So if I read the first part correctly, it responds in 17 seconds with an index. Which is still a while to chug out 10 records. I'm thinking the time is in the order by clause. I would want an index on LastActivityAt, UserID, CategoryID. Just for fun, remove the order by and see if it returns the 10 records quickly. If it does, then you know it is not in the joins to the other tables. Also it would be helpful to replace the * with the columns needed as all 3 table columns are in the tempdb as you are sorting - as Neil mentioned.
Looking at the execution plans you'll notice the extra sort - I believe that is the order by which is going to take some time. I'm assuming you had an index with the 3 and it was 17 seconds... so you may want one index for the join criteria (userid, categoryID) and another for lastactivityat - see if that performs better. Also it would be good to run the query thru the index tuning wizard.
My first suggestion is to remove the *, and replace it with the minimum columns you need.
second, is there a trigger involved? Something that would update the LastActivityAt field?
Based on your problem query, try add a combination index on table Stories (CategoryID, UserID, LastActivityAt)
You are maxing out the Disks in your hardware setup.
Given your comments about your Data/Log/tempDB File placement, I think any amount of tuning is going to be a bandaid.

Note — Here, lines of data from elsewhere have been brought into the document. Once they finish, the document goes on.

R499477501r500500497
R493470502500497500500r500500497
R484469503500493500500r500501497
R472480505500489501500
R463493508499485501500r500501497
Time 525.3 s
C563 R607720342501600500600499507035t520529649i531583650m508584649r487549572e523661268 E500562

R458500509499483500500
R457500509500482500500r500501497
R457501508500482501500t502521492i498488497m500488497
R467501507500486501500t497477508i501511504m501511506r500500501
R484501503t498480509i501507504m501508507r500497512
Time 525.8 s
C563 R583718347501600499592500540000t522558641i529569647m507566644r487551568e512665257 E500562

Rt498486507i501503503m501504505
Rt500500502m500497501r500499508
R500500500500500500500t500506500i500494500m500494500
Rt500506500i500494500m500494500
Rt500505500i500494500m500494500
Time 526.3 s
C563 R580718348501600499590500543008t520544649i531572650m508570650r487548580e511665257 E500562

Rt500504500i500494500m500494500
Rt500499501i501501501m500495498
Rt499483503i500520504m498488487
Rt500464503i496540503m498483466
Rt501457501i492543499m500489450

250,000 Rows is small. Imagine how bad your problems are going to be with 10 million rows.
I suggest you move tempDB onto its own physical drive (preferable a RAID 0).
Ok, so my test machine isn't fast. Actually it's really slow. It 1.6 ghz,n 1 gb of ram, No multiple disks, just a single (read slow) disk for sql server, os, and extras.
I created your tables with primary and foreign keys defined.
Inserted 2 categories, 500 random users, and 250000 random stories.
Running the first query above takes 16 seconds (no plan cache either).
If I index the LastActivityAt column I get results in under a second (no plan cache here either).
Here's the script I used to do all of this.
--Categories table --
Create table Categories (
[ID] [int] IDENTITY(1,1) primary key NOT NULL,
[ShortName] [nvarchar](8) NOT NULL,
[Name] [nvarchar](64) NOT NULL)
--Users table --
Create table Users(
[ID] [int] IDENTITY(1,1) primary key NOT NULL,
[Username] [nvarchar](32) NOT NULL,
[Password] [nvarchar](64) NOT NULL,
[Email] [nvarchar](320) NOT NULL,
[CreatedAt] [datetime] NOT NULL,
[LastActivityAt] [datetime] NOT NULL
)
go
-- Stories table --
Create table Stories(
[ID] [int] IDENTITY(1,1) primary key NOT NULL,
[UserID] [int] NOT NULL references Users ,
[CategoryID] [int] NOT NULL references Categories,
[VoteCount] [int] NOT NULL,
[CommentCount] [int] NOT NULL,
[Title] [nvarchar](96) NOT NULL,
[Description] [nvarchar](1024) NOT NULL,
[CreatedAt] [datetime] NOT NULL,
[UniqueName] [nvarchar](96) NOT NULL,
[Url] [nvarchar](512) NOT NULL,
[LastActivityAt] [datetime] NOT NULL)
Insert into Categories (ShortName, Name)
Values ('cat1', 'Test Category One')
Insert into Categories (ShortName, Name)
Values ('cat2', 'Test Category Two')
--Dummy Users
Insert into Users
Select top 500
UserName=left(SO.name+SC.name, 32)
, Password=left(reverse(SC.name+SO.name), 64)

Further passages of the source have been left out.